New Hope for Chronic Wounds: Bacterial Metabolism Targeted
Researchers at Nanyang Technological University, Singapore (NTU Singapore), have pioneered a groundbreaking method to accelerate the healing of chronic wounds, including those resistant to antibiotics. This innovative approach tackles a significant global health challenge, as chronic wounds, such as diabetic foot ulcers, afflict millions annually and frequently lead to severe complications like lower limb amputations. In Singapore alone, over 16,000 cases of chronic wounds are reported each year, disproportionately affecting the elderly and individuals with diabetes.

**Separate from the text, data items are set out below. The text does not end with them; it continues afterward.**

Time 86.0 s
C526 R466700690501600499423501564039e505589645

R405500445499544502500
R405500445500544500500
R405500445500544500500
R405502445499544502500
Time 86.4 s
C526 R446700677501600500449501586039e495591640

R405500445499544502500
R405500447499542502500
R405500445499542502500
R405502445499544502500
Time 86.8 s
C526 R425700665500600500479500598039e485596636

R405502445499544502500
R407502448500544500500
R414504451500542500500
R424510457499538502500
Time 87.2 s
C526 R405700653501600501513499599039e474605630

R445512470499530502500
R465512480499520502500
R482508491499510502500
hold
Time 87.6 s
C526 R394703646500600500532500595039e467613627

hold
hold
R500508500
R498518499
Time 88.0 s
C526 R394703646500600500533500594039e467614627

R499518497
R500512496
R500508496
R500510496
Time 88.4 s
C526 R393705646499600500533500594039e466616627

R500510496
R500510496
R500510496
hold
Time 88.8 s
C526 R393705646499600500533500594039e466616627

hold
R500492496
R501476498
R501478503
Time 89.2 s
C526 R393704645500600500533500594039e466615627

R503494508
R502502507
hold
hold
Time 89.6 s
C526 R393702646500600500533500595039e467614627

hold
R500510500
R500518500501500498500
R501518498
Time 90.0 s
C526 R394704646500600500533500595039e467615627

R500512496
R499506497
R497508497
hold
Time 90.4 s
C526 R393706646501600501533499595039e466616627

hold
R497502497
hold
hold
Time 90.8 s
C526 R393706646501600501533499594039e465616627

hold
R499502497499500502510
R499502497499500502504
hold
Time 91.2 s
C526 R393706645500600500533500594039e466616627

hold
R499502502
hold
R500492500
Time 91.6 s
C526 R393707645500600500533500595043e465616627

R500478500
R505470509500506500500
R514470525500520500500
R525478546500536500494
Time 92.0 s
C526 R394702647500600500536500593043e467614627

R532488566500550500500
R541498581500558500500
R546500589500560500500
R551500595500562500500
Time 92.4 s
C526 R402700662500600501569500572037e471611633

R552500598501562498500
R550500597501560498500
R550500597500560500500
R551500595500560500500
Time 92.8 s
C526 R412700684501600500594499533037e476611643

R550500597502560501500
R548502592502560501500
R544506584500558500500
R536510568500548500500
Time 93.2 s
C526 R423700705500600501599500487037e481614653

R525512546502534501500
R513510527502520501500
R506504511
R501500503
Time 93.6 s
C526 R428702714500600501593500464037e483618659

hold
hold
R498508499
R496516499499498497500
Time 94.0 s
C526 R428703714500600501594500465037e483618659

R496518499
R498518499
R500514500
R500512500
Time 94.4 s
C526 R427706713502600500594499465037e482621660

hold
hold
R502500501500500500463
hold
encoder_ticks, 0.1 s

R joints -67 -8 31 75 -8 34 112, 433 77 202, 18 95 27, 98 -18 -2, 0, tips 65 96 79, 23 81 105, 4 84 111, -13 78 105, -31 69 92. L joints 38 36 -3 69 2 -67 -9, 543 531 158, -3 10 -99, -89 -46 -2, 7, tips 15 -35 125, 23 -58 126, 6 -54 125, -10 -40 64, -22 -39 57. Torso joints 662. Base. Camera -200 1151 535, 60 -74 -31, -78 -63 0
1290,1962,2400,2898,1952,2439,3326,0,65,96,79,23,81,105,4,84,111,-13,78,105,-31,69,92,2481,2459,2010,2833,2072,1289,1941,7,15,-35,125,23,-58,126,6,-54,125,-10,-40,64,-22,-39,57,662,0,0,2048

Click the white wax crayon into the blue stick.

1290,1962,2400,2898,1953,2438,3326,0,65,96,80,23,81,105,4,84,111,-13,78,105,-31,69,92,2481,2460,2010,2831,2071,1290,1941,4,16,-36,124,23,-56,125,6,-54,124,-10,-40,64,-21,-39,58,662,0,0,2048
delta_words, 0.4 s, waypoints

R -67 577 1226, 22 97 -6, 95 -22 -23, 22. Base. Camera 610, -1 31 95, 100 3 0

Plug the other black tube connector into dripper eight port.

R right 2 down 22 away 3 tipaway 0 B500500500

The study, published in Science Advances and conducted in collaboration with the University of Geneva, sheds light on the detrimental role of the common bacterium Enterococcus faecalis (E. faecalis) in hindering wound repair. Traditionally, the precise mechanisms by which bacterial infections impede healing have been elusive. However, this research uncovers that E. faecalis doesn't primarily employ toxins; instead, it releases reactive oxygen species (ROS) as a metabolic byproduct. This process, identified by NTU Research Fellow Dr. Aaron Tan as extracellular electron transport (EET), continuously generates hydrogen peroxide, a potent ROS that damages human skin cells involved in wound closure.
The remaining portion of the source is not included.